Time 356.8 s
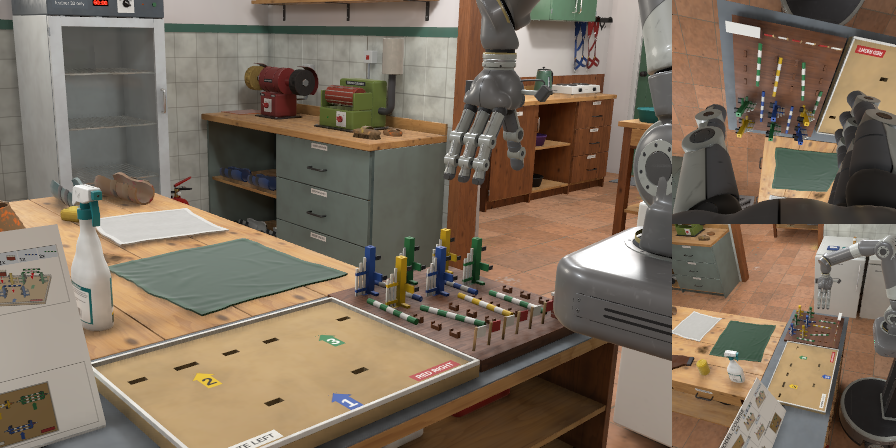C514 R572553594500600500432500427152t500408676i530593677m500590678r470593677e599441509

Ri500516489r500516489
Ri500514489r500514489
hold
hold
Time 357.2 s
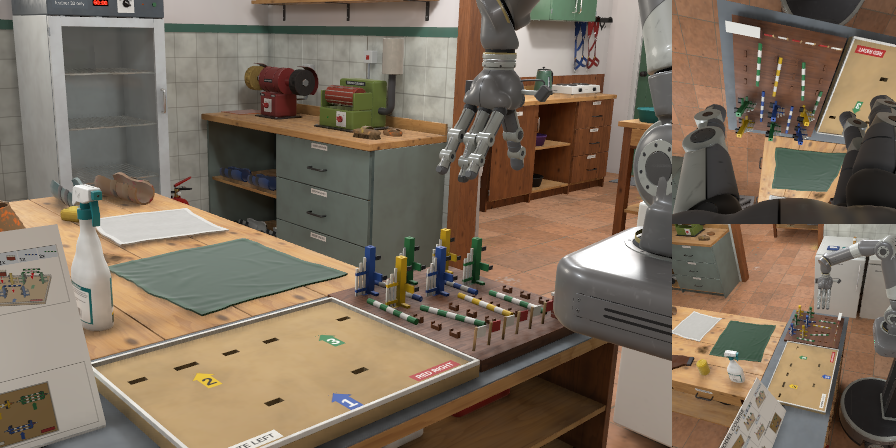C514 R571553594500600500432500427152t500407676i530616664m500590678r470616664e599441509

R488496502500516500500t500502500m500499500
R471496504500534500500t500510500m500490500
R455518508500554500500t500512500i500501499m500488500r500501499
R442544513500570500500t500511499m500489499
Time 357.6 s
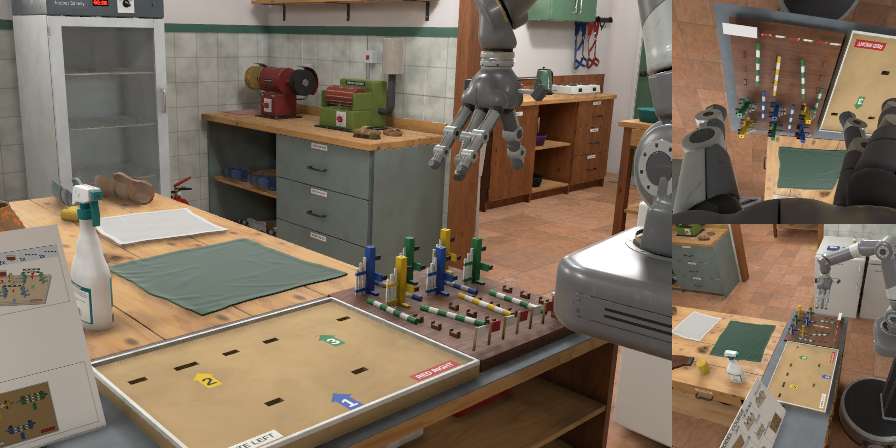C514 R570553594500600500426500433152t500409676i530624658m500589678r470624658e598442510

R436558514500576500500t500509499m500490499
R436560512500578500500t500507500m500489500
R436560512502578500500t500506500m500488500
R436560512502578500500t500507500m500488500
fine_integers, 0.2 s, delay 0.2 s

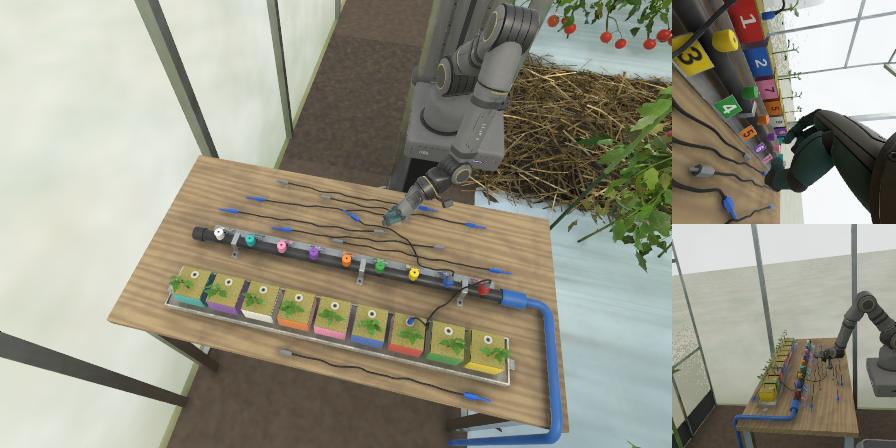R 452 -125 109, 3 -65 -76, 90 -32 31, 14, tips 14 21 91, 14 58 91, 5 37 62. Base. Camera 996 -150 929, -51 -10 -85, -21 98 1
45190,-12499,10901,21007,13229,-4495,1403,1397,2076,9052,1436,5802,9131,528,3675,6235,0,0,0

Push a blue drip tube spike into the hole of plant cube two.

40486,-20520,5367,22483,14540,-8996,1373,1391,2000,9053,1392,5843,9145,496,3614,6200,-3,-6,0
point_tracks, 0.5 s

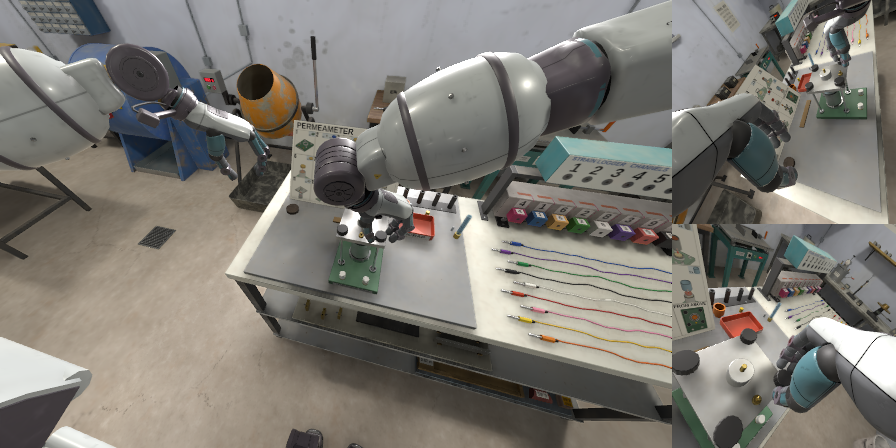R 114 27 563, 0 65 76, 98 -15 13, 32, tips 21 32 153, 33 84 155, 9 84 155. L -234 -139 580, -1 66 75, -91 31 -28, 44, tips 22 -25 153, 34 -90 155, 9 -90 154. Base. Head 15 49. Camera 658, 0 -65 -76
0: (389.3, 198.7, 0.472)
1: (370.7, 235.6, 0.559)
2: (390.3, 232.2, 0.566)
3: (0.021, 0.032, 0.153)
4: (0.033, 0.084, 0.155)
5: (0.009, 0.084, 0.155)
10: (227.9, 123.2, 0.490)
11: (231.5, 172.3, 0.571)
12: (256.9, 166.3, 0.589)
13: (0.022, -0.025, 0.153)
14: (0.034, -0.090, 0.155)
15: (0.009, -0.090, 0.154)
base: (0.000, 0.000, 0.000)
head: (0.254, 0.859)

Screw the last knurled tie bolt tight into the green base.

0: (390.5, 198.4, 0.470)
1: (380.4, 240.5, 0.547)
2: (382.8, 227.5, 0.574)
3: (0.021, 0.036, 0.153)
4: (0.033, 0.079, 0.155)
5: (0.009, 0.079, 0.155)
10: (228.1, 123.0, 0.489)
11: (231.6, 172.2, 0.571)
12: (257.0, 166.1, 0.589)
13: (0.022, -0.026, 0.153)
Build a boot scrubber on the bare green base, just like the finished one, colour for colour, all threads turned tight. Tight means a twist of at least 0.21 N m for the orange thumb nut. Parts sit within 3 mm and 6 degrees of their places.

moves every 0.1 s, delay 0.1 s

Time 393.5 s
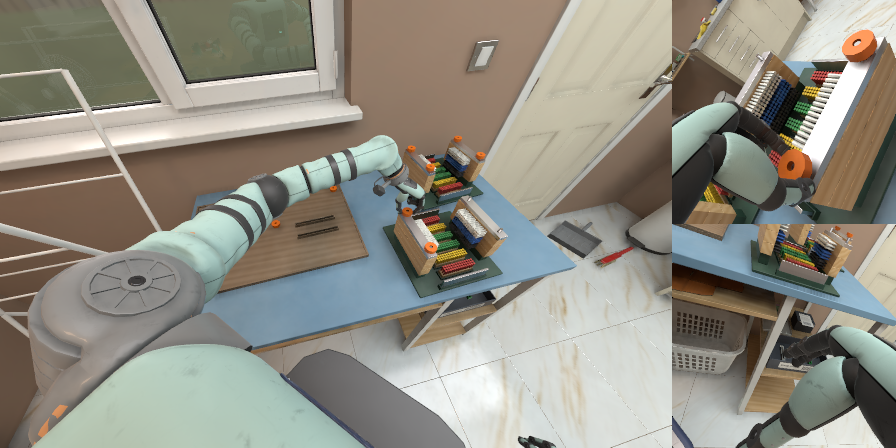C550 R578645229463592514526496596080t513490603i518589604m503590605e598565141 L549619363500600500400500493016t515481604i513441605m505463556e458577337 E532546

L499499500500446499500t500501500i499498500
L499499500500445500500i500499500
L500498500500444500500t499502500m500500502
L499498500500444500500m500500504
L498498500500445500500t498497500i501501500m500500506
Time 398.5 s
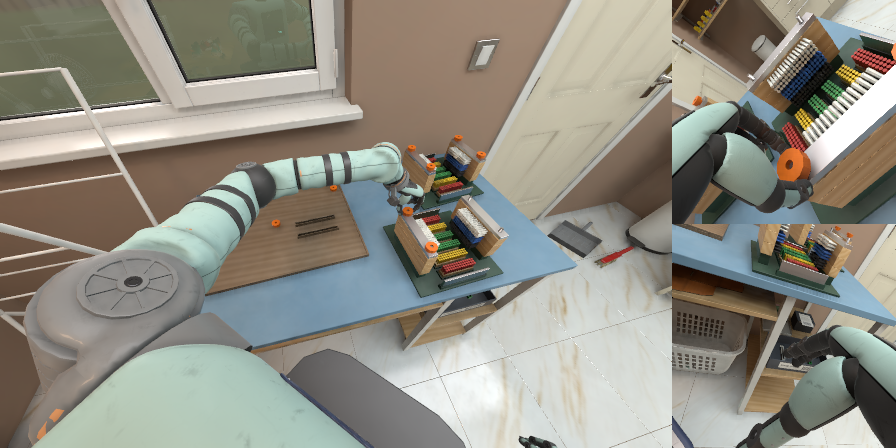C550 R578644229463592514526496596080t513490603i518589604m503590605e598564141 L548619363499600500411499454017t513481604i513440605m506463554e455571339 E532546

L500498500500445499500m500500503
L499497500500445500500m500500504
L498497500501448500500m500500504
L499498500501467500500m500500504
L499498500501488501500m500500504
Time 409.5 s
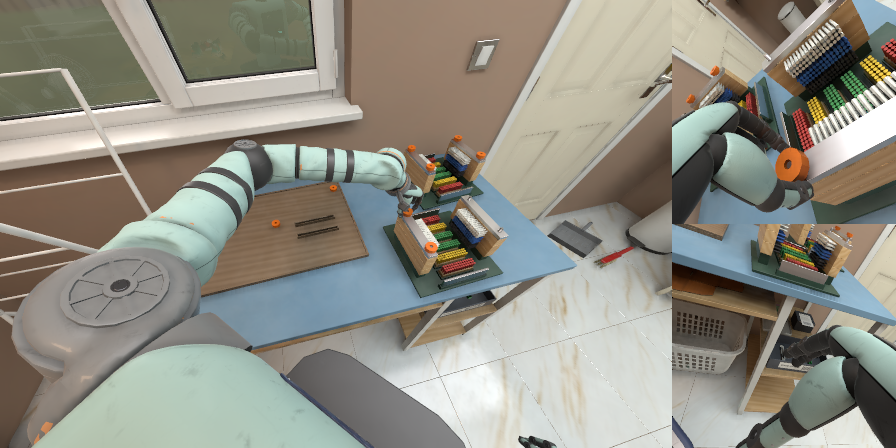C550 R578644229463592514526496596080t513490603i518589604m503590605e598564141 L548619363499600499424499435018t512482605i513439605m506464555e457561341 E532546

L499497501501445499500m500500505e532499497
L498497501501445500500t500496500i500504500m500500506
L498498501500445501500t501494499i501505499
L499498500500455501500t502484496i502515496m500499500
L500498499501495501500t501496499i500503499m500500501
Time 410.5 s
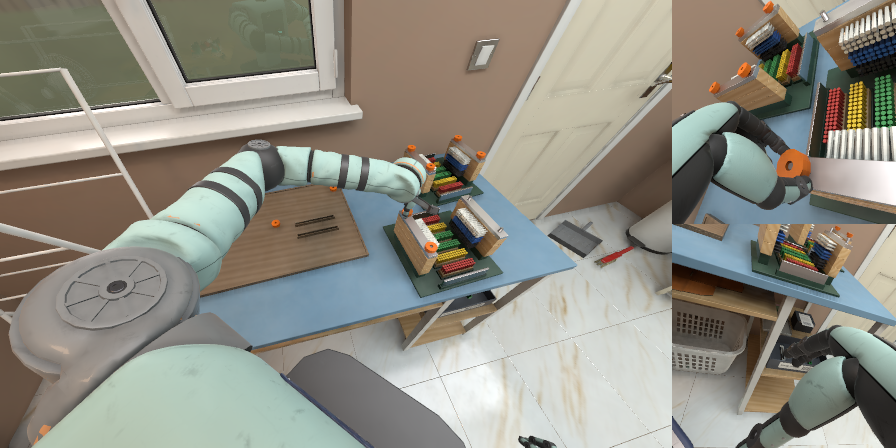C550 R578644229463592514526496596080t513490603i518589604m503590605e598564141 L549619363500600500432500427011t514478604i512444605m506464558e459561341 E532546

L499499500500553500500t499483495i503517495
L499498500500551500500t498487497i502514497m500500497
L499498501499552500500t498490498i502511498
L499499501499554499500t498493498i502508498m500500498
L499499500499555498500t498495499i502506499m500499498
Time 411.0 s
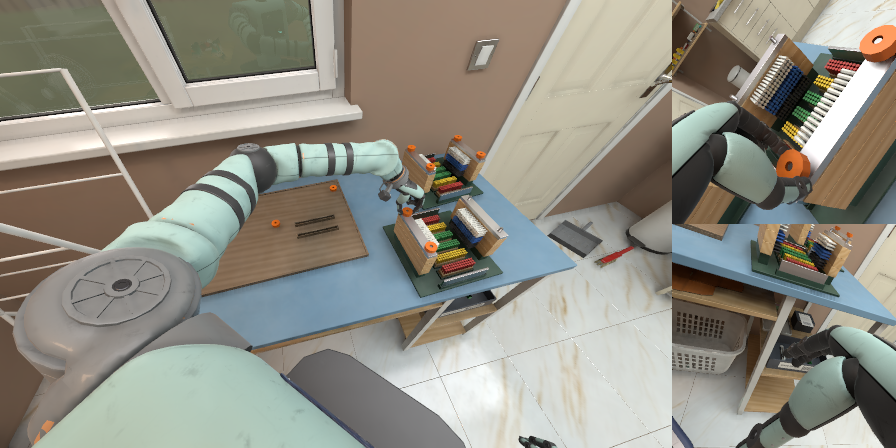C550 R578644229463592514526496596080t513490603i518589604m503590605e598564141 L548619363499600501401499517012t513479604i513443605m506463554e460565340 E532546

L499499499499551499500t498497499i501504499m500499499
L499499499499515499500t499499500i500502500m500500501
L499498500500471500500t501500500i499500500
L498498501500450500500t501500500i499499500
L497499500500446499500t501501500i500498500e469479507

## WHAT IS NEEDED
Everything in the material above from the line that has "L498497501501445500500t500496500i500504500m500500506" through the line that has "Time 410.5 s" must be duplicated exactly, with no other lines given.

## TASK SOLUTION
L498497501501445500500t500496500i500504500m500500506
L498498501500445501500t501494499i501505499
L499498500500455501500t502484496i502515496m500499500
L500498499501495501500t501496499i500503499m500500501
Time 410.5 s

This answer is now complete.